Banyan - September 2023

Kitchen United’s Closure of Kroger Locations Casts Doubt on in-Grocery Restaurants

Kroger

Kitchen United has shut down its in-Kroger omnichannel food halls, begging questions about the future of new in-grocery-store restaurants.

The food service company, which specializes in ghost kitchens and provided Kroger with in-store multi-brand food halls available both for on-site purchasing and digital ordering, has closed all its locations with the grocer, according to Restaurant Business. The decision comes as part of Kitchen United’s shift to focus on technology, rather than on operating restaurants.

“We appreciate [Kroger’s] partnership and support over the years,” Kitchen United told Winsight Grocery Business. “We are currently looking to pivot back into a software business.”

The move follows Kroger’s participation in Kitchen United’s $100 million funding round in July 2022 and comes more than two years after the two companies first kicked off their partnership on in-store food service options.

“Unfortunately, Kitchen United will no longer operate in our stores,” a Kroger spokesperson wrote to Grocery Dive. “We apologize for any inconvenience this may create and encourage customers to explore delicious ready-to-eat items in our deli departments.”

The closures are surprising, given that in-grocery store restaurants were seemingly positioned for growth in recent years. More supermarket concepts are opening with in-store food service options including fast-casual concepts, sushi bars and bars and cafés.

Many consumers are buying meals at grocery stores, with Kroger having become the leading sushi seller in the United States.

In an interview with PYMNTS posted in March, Atul Sood, then chief business officer at Kitchen United (now CEO), contended that there has been growing consumer demand for more hot food options at the supermarket.

“What we had as an initial hypothesis was that when consumers do shopping for the week, they don’t necessarily want to cook that night,” Sood said at the time. “That seems to be really clicking with consumers. As soon as they get educated about the option of ordering from restaurants in a grocery store, repeat orders tend to be very high and consumer retention tends to be very strong.”

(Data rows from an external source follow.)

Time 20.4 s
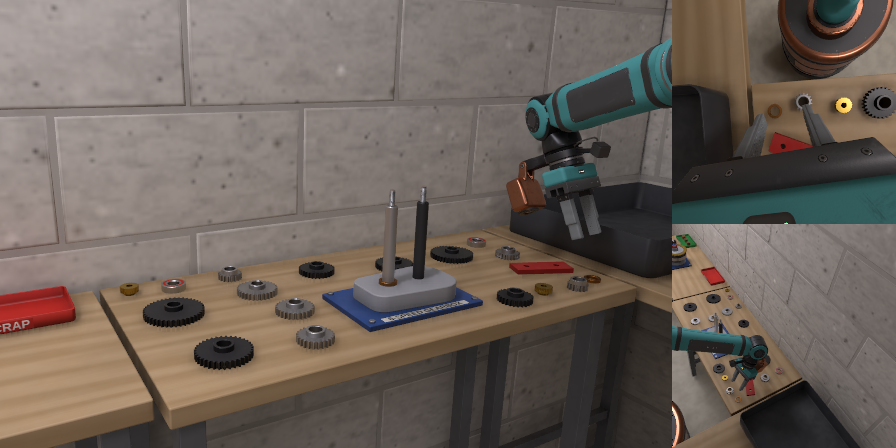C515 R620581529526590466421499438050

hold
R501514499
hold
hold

It would appear that Walmart, the world’s leading grocer, continues to partner with Ghost Kitchens on in-store food service options, another collaboration that kicked off in 2021. The virtual restaurant company’s website still shows Walmart locations available for ordering.

Perhaps the omnichannel food hall model has not proven to be the most cost-effective way to capture this demand. Yet consumers continue to want quick, easy meal options at the grocery store.

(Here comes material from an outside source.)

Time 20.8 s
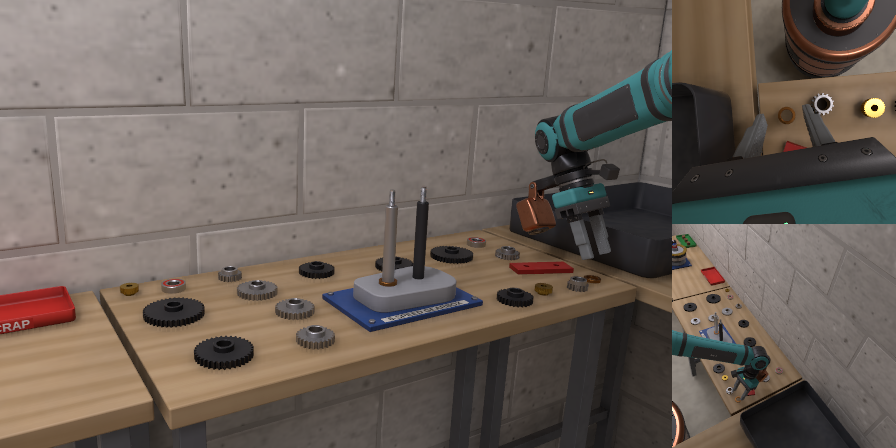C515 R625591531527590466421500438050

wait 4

According to the PYMNTS Intelligence study “Connected Dining: Ready-to-Eat Meals Are Eating Restaurants’ Lunch,” 57% of consumers now purchase ready-to-eat meals at least once a month, and 28% do so once a week or more. Plus, 65% of those who purchased ready-to-eat meals in the last month bought them from a grocery store.

As such, it seems that, while in-grocery store food halls may not be the answer, supermarkets continue to have the opportunity to seize on consumer demand for premade meals.